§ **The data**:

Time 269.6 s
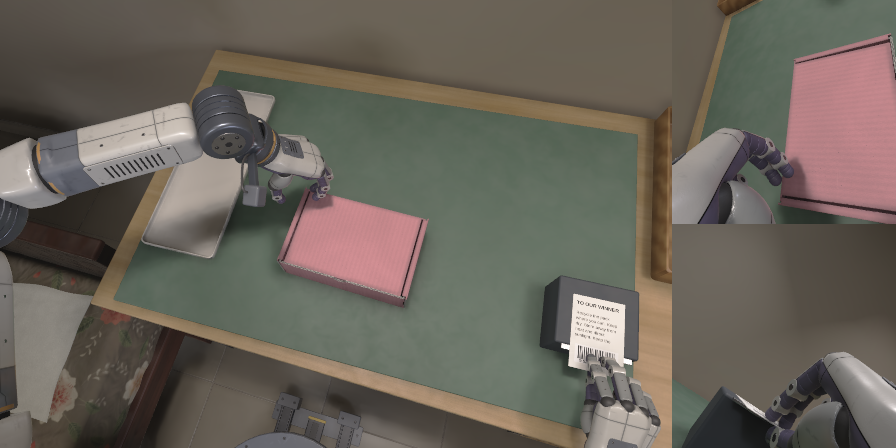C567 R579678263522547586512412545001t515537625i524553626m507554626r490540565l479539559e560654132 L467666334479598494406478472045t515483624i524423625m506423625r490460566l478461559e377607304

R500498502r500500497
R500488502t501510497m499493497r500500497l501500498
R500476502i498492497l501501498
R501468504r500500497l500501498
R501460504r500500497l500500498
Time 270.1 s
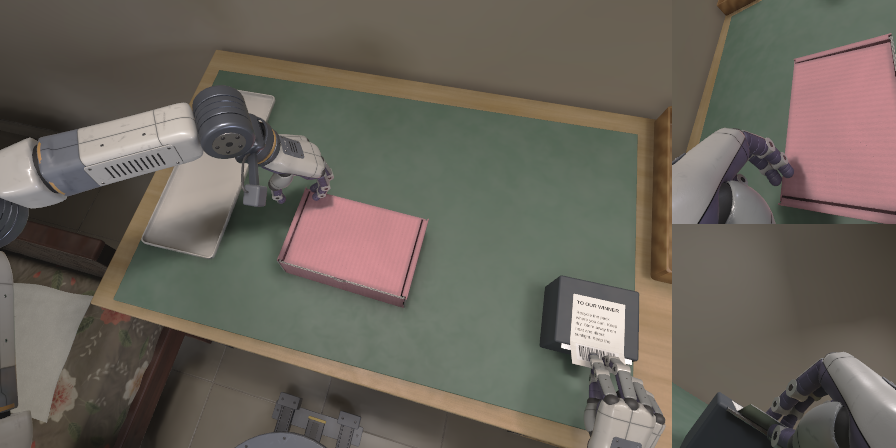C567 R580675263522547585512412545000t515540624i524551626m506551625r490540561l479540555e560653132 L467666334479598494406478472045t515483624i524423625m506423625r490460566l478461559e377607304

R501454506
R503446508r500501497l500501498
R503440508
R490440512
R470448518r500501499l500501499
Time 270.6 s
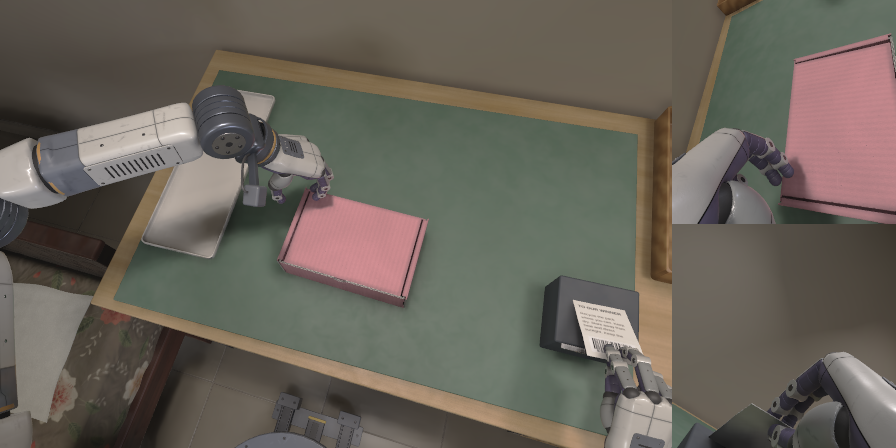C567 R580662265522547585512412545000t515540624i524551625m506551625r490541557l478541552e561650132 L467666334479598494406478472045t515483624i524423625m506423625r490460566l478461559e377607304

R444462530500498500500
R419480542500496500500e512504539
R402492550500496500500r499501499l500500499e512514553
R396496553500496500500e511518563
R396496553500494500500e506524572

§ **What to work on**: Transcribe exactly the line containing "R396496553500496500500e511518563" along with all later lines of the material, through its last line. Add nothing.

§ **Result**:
R396496553500496500500e511518563
R396496553500494500500e506524572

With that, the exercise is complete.